Isolation of four high-purity dammarane saponins from extract of Panax notoginseng by centrifugal partition chromatography coupled with evaporative light scattering detection in one operation.

INTRODUCTION

Centrifugal partition chromatography (CPC), as a continuous liquid-liquid partition chromatography with no solid support matrix, combined with evaporative light scattering detection (ELSD) was employed for systematic separation and purification of weak-chromophoric saponins from a highly valued and important traditional Chinese herbal medicine, Panax notoginseng.

OBJECTIVE

To separate and isolate high-purity saponins from extract of Panax notoginseng using CPC-ELSD with a simple and low toxicity solvent system.

METHODOLOGY

Samples were preparaed by extracting the root material with acetone, treated with n-butanol and then freeze-dried. CPC-ELSD was applied in the separation and detection of notoginsenoside and ginsenosides from extract of Panax notoginseng using a solvent system composed of ethyl acetate-n-butanol-water (1:1:2, v/v/v).
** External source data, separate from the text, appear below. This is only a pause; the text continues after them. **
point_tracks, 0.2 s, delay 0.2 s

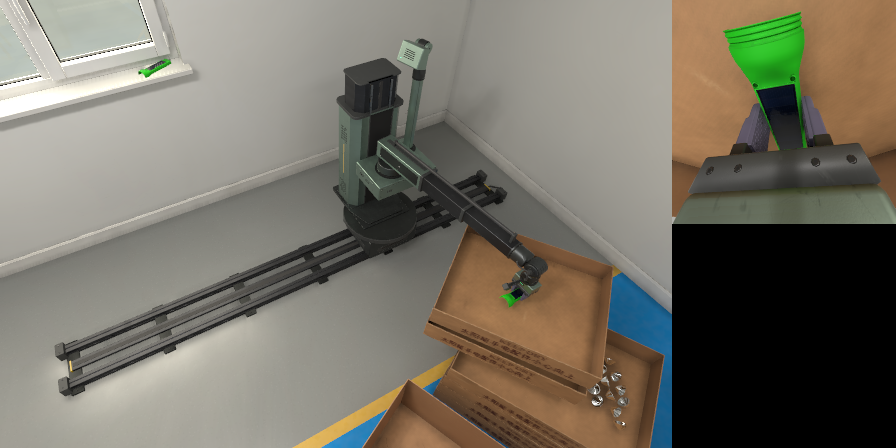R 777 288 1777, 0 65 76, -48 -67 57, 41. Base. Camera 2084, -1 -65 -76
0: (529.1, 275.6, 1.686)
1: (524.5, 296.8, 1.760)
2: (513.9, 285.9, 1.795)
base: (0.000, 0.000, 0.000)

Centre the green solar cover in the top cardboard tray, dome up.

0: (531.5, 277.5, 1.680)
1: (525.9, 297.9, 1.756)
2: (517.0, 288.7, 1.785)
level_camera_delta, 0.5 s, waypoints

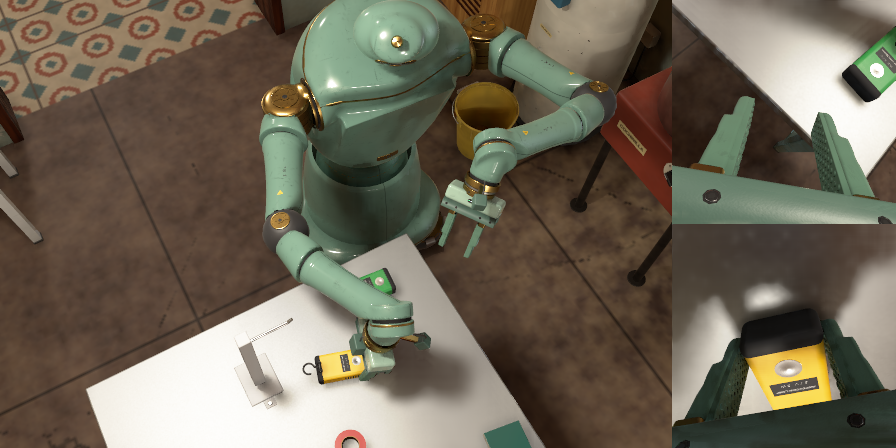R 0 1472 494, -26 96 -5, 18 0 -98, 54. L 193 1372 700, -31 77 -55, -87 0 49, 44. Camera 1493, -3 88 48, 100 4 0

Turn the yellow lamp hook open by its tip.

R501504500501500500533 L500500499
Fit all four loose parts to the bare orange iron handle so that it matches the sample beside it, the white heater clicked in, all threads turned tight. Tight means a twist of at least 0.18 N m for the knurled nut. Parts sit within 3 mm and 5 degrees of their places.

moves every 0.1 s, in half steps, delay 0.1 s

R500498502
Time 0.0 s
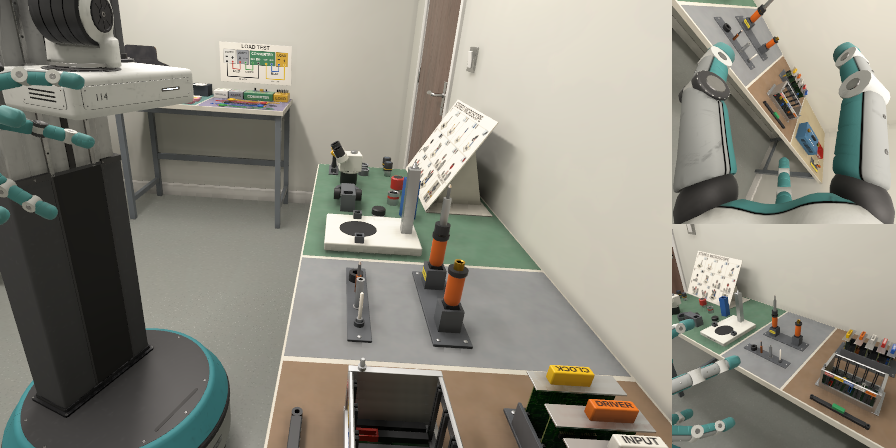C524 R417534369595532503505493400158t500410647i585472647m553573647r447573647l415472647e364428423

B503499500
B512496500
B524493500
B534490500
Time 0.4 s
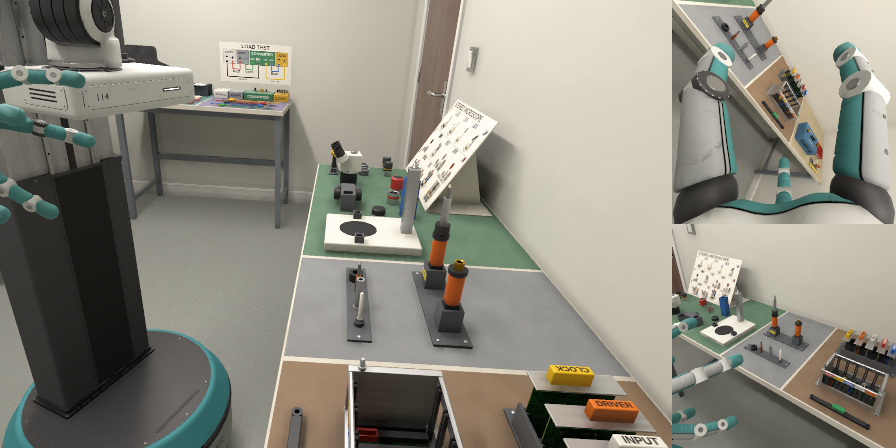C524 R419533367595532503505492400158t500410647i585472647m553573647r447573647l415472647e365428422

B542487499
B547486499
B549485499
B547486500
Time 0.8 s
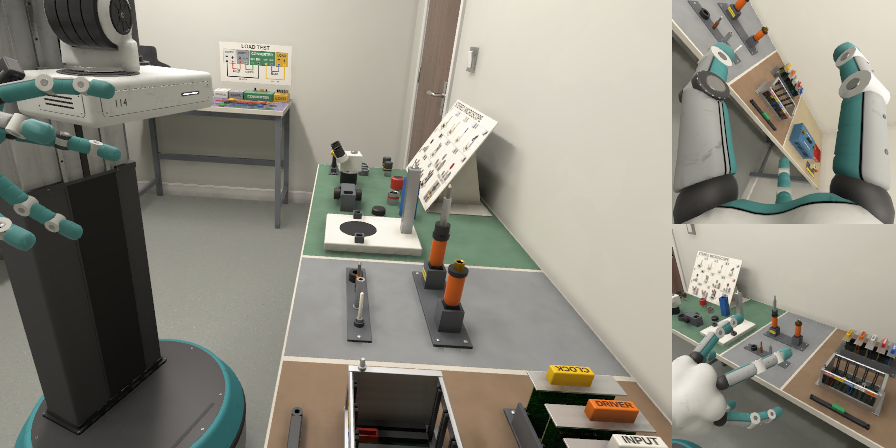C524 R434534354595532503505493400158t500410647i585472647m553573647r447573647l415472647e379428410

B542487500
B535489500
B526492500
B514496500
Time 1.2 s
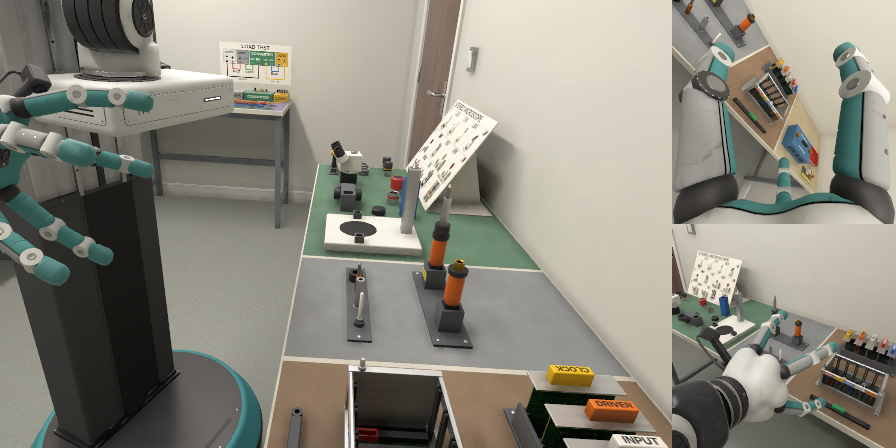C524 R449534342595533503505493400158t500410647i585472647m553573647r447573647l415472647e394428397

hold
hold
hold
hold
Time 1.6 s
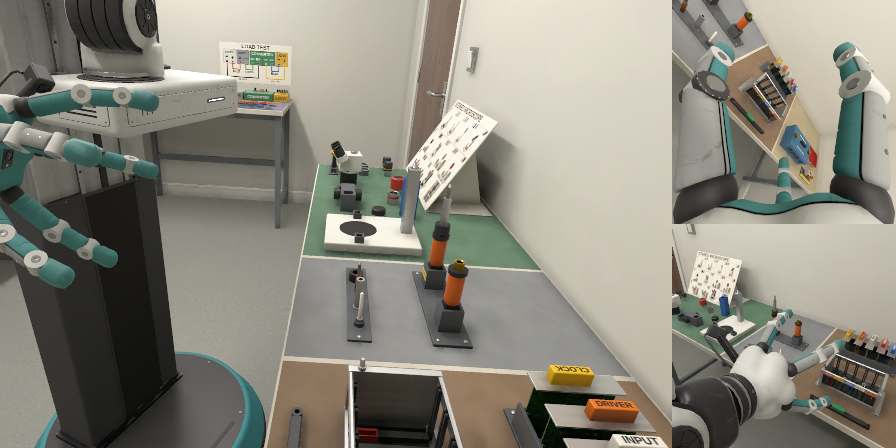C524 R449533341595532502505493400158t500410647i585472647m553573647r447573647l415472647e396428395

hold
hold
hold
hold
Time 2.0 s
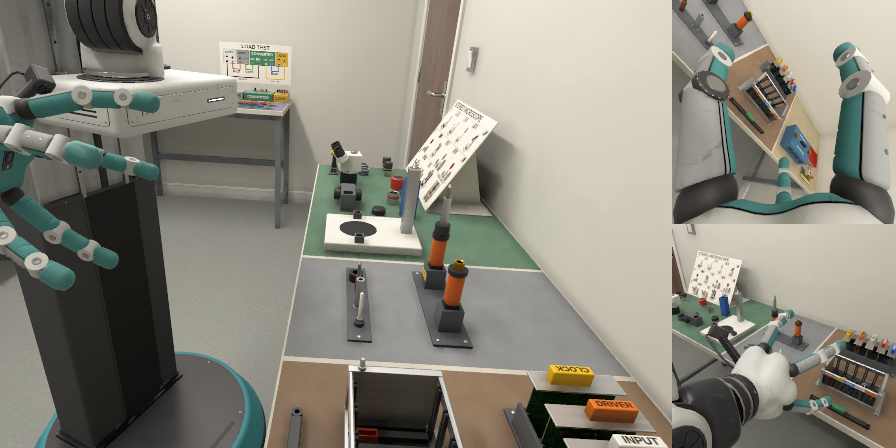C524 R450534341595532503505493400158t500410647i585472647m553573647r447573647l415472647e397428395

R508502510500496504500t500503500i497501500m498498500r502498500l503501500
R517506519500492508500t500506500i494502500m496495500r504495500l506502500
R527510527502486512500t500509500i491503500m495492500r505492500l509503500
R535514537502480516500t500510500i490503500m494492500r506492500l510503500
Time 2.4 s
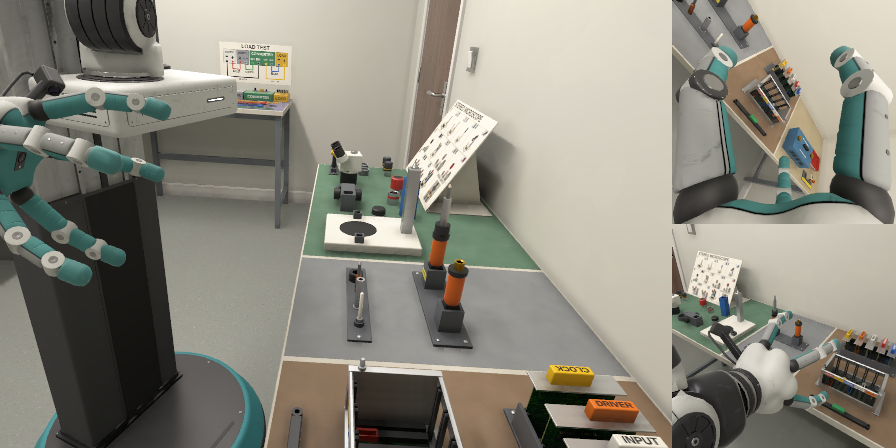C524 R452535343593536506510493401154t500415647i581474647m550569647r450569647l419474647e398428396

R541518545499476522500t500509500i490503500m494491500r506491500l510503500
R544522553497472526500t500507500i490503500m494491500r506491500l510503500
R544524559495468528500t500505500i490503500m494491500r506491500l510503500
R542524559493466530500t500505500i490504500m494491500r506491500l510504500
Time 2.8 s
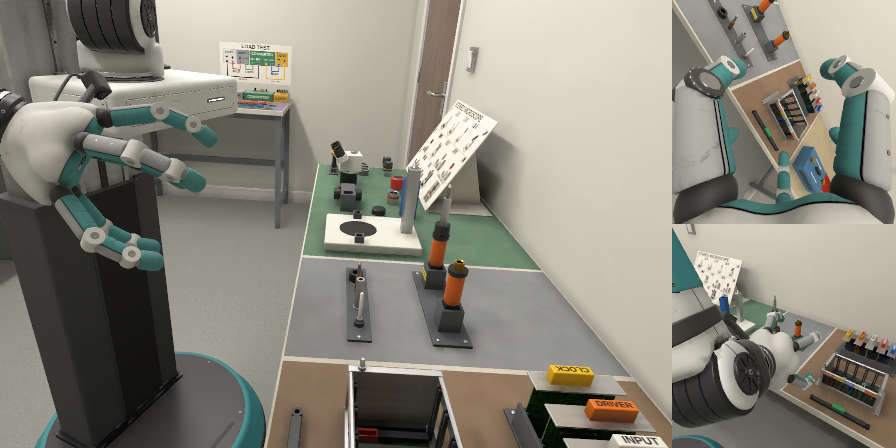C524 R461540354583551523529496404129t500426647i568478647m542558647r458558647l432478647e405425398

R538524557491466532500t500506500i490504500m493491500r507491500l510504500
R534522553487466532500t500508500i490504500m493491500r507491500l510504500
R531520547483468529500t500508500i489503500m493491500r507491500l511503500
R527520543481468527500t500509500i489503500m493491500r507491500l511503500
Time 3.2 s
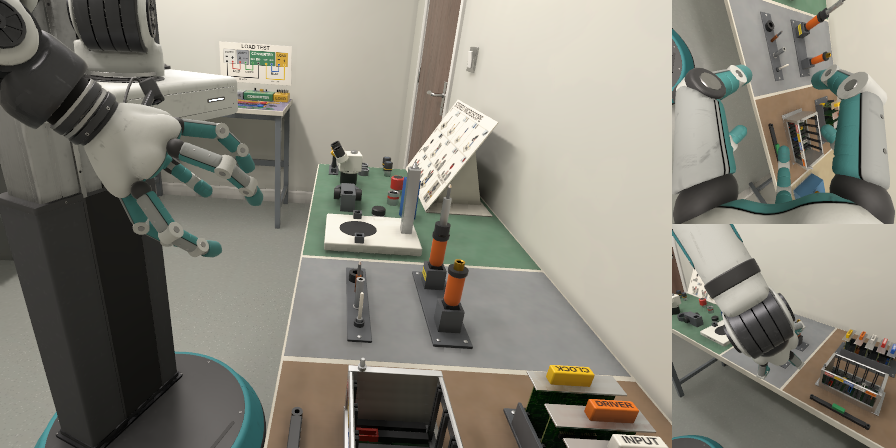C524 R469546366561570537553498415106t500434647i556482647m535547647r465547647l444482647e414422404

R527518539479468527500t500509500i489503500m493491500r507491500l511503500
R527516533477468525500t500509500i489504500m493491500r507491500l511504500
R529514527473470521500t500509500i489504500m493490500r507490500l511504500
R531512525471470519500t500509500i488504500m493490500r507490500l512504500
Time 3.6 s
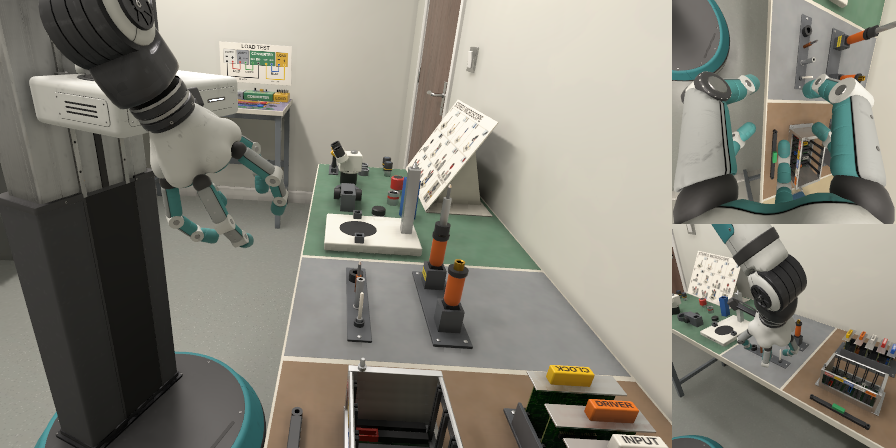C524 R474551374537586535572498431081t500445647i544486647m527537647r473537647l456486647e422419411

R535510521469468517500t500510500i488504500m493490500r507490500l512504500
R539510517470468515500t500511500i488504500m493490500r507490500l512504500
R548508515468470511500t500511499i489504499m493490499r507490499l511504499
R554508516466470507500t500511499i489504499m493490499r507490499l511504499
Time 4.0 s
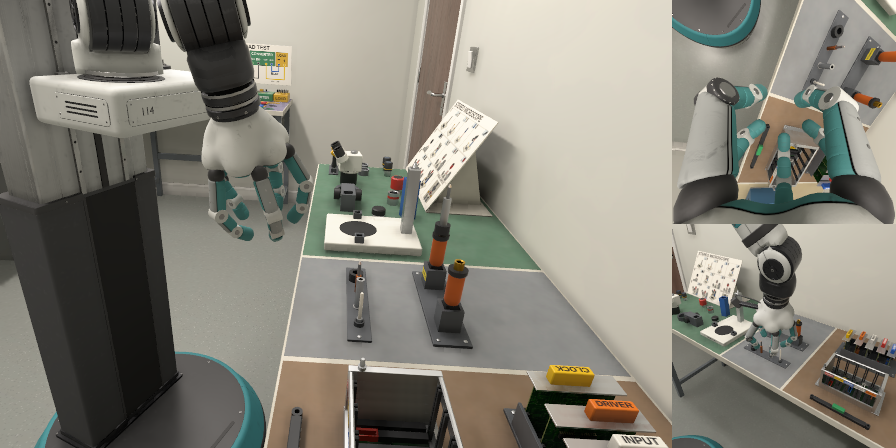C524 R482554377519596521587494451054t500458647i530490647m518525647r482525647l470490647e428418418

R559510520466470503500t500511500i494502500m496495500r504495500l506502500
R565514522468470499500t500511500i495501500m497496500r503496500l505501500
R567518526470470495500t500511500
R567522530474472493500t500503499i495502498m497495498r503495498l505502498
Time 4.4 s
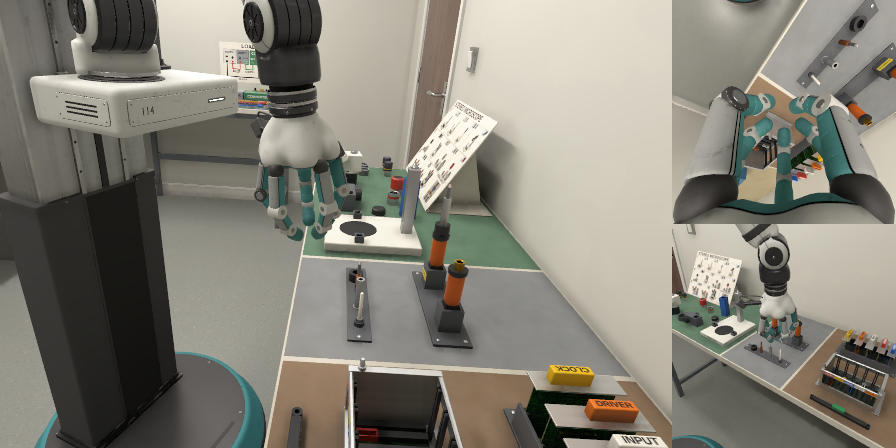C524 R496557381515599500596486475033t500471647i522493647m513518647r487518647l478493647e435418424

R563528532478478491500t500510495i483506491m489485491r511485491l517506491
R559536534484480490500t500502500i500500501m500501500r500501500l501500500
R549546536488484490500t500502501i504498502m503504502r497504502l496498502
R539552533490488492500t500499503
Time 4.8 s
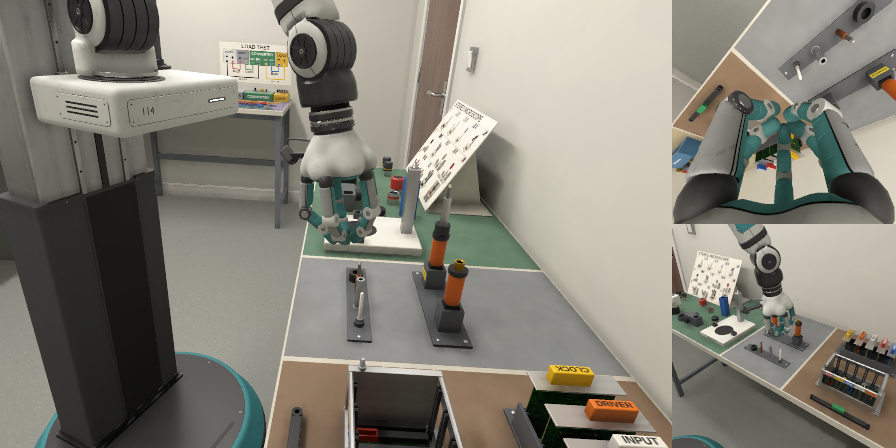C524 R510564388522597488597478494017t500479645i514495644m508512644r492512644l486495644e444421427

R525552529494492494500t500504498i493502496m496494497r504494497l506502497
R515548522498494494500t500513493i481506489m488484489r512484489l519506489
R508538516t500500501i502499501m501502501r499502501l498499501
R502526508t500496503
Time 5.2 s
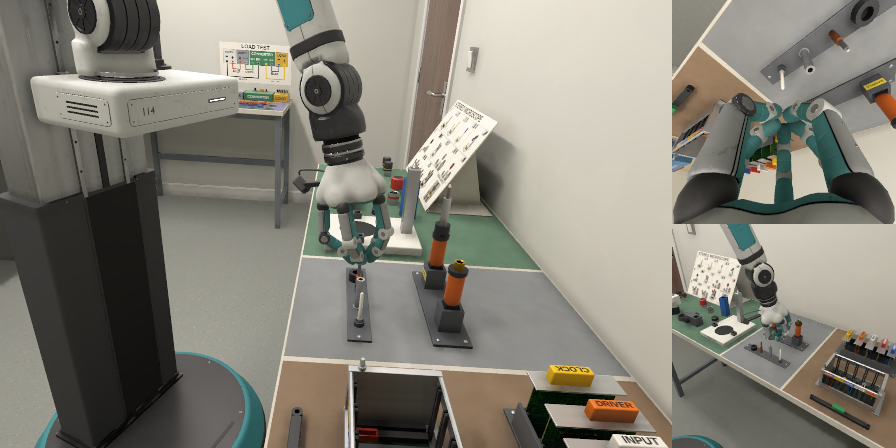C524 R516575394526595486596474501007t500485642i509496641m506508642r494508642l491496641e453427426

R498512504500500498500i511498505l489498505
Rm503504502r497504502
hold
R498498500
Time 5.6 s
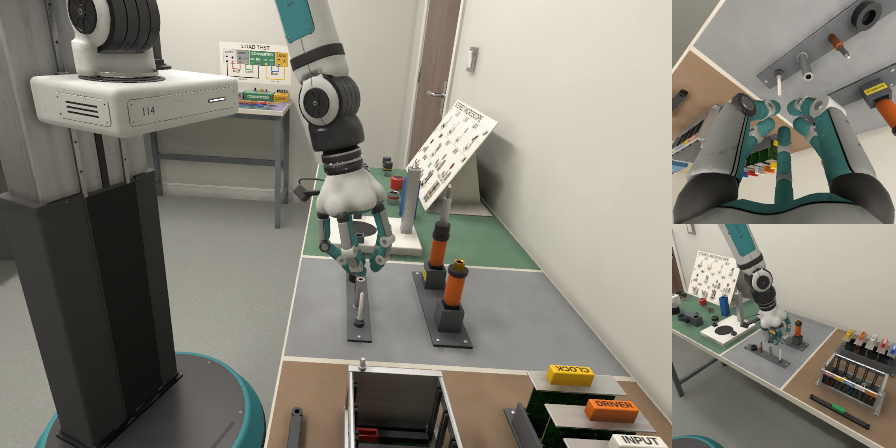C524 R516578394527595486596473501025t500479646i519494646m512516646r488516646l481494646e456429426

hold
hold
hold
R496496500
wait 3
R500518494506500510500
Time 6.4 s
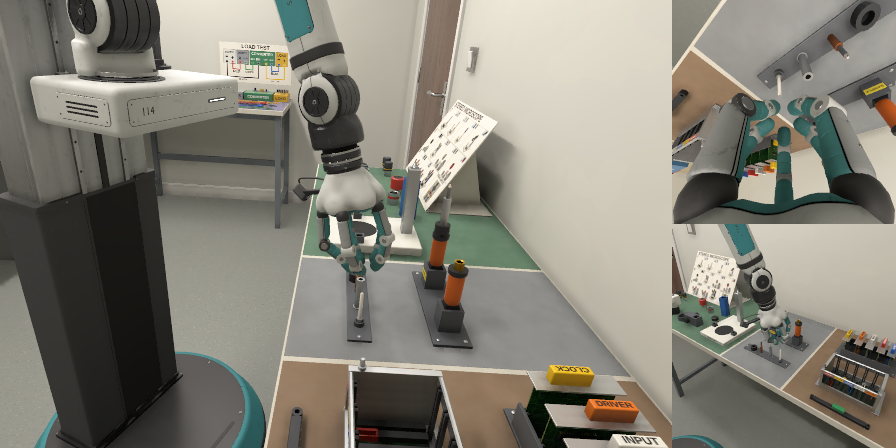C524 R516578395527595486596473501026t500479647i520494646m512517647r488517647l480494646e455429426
The saponins were analysed and identified by their retention time with high-performance liquid chromatography (HPLC) coupled with ELSD, as well as electrospray ionisation tandem mass spectrometry (ESI-MS(n) ) in the negative and positive ion modes with the authentic standards.

RESULTS

A total of 9.6 mg of notoginsenoside R₁, 67.8 mg of ginsenoside Rg₁, 2.3 mg of Re and 286.5 mg of Rb₁ were purified from 487.2 mg of n-butanol extract of P. notoginseng. The purities of obtained saponins in a single run were assessed to be over 98% by HPLC-ELSD.

CONCLUSION

CPC-ELSD was proved to be a very fast and efficient tool for separation of high-purity dammarane saponins.